Let's try to work with the (fi_2) level.
ilevel = 2
df_counts = nh.count_fi_x_eq_x(df_classified, str2int, ilevel=ilevel)
ms, ns = nh.mkline(1.0, 4.0, 150, 32)
s = ms * df_counts.counts + ns
s[df_counts.counts == 0] = 0.0
fig, ax = plt.subplots(1,1)
ax.scatter(np.asarray(df_counts.eq_1), np.asarray(df_counts.fi_x), \
s=s**2, c=plt.rcParams['axes.color_cycle'][1])
ax.set_xticks(int2str[3].keys())
ax.set_xticklabels(int2str[3].values(), rotation=45)
ax.set_yticks(int2str[ilevel-1].keys())
ax.set_yticklabels(int2str[ilevel-1].values())
# ax.set_xlabel('EQ Classes')
# ax.set_ylabel('FI Classes')
fig.savefig('fi_2_eq_1.pdf', bbox_inches='tight')
pass
Ok, that looks a little better. Using (fi_3), we can probably still improve things, but visualizing is a bit tricky at this point because there are too many classes.
Finally, let's check whether the classified (training) and unclassified sets have approximately the same distribution in their sectors (we show fi_2 here). If they do not, using whatever classifier we train with our training set won't be performing very well.
ilevel = 2
df_counts_01 = nh.count_fi_x(df_classified, str2int, ilevel=ilevel)
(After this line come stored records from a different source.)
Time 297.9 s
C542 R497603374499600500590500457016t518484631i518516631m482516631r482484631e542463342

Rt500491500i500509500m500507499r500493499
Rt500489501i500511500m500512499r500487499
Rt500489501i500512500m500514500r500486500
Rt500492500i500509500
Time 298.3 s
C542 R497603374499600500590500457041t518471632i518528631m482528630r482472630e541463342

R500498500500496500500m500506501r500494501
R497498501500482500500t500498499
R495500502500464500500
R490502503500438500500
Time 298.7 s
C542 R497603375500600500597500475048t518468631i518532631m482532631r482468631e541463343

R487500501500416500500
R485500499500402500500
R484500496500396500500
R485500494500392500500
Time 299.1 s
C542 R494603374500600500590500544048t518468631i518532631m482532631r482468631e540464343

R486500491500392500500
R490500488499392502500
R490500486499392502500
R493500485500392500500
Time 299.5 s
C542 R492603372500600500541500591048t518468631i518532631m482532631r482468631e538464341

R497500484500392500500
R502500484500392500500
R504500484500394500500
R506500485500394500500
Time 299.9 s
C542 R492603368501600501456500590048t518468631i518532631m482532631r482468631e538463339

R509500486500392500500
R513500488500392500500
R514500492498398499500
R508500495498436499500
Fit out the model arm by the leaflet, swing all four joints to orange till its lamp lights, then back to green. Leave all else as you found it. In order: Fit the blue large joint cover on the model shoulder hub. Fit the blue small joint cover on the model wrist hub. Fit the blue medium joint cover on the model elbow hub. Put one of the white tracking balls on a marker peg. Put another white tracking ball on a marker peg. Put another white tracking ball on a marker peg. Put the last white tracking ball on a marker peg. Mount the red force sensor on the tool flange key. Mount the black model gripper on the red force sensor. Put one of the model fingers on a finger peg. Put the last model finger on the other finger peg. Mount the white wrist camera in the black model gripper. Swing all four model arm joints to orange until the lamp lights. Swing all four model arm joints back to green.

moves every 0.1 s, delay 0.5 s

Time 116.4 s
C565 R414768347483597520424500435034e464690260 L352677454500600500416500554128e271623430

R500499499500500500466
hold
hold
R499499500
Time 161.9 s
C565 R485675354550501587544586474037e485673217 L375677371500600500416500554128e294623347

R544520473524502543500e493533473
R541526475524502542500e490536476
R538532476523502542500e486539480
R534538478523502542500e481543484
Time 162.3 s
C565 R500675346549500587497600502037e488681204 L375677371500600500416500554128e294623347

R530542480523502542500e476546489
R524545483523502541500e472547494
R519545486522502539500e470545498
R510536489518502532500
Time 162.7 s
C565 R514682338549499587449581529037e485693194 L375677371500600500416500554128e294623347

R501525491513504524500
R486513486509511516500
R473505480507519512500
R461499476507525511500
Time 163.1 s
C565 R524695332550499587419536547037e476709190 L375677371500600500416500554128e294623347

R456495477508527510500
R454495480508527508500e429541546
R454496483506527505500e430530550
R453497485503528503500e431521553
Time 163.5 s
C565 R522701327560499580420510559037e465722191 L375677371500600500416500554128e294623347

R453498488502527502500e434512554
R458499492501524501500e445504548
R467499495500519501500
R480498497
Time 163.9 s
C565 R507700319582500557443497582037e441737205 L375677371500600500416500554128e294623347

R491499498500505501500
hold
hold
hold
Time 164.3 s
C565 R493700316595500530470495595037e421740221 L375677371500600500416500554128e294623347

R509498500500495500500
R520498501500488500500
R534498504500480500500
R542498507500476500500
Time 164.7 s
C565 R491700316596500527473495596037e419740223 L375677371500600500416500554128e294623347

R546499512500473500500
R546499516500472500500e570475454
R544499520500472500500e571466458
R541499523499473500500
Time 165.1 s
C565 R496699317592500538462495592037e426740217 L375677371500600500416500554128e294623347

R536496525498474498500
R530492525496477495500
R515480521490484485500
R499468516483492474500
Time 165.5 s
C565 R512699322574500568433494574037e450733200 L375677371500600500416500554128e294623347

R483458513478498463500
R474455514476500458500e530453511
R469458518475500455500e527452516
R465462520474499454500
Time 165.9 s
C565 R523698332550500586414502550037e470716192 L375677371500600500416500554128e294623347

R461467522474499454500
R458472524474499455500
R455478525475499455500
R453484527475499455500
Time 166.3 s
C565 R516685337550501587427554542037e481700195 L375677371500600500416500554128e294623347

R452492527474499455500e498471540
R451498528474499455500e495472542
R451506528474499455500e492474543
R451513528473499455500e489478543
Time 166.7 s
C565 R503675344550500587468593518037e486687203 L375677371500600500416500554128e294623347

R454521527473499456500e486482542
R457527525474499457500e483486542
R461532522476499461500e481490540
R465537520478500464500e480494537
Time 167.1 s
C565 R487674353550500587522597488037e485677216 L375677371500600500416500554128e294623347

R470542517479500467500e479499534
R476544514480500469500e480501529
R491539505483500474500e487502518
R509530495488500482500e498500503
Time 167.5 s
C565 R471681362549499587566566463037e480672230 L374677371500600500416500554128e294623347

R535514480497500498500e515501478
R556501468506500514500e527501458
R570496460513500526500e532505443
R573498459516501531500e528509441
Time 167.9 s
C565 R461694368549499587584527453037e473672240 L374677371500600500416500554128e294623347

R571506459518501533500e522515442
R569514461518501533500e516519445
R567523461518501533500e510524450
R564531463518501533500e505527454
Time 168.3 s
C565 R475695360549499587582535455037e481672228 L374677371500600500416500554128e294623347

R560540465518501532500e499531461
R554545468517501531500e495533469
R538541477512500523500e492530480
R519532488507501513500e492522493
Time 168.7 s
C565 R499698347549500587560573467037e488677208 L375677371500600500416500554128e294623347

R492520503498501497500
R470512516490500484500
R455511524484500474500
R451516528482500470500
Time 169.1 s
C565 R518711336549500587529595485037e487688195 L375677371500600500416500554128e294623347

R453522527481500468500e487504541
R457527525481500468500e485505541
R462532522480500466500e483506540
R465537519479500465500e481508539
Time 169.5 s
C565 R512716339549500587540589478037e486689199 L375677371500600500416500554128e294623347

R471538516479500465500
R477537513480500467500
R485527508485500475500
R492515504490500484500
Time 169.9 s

df_counts_02 = nh.count_fi_x(df_unclassified, str2int, ilevel=ilevel)
fig, axarr = plt.subplots(1,2)
axarr[0].barh(df_counts_01.fi_x-30, \
df_counts_01.counts, \
height=60)
axarr[1].barh(df_counts_02.fi_x-30, \
df_counts_02.counts, \
height=60)
for ax in axarr:
ax.set_yticks(int2str[ilevel-1].keys())
ax.set_yticklabels(int2str[ilevel-1].values())
plt.setp(axarr[1].get_yticklabels(), visible=False)
axarr[0].set_title('Classified (Training) Set')
axarr[1].set_title('Unclassified Set')
axarr[0].set_xlabel('Occurences')
axarr[1].set_xlabel('Occurences')
fig.savefig('fi_1_classified_unclassified.pdf', bbox_inches='tight')
pass
Ok, they look sort of similar. Likely something we can work with.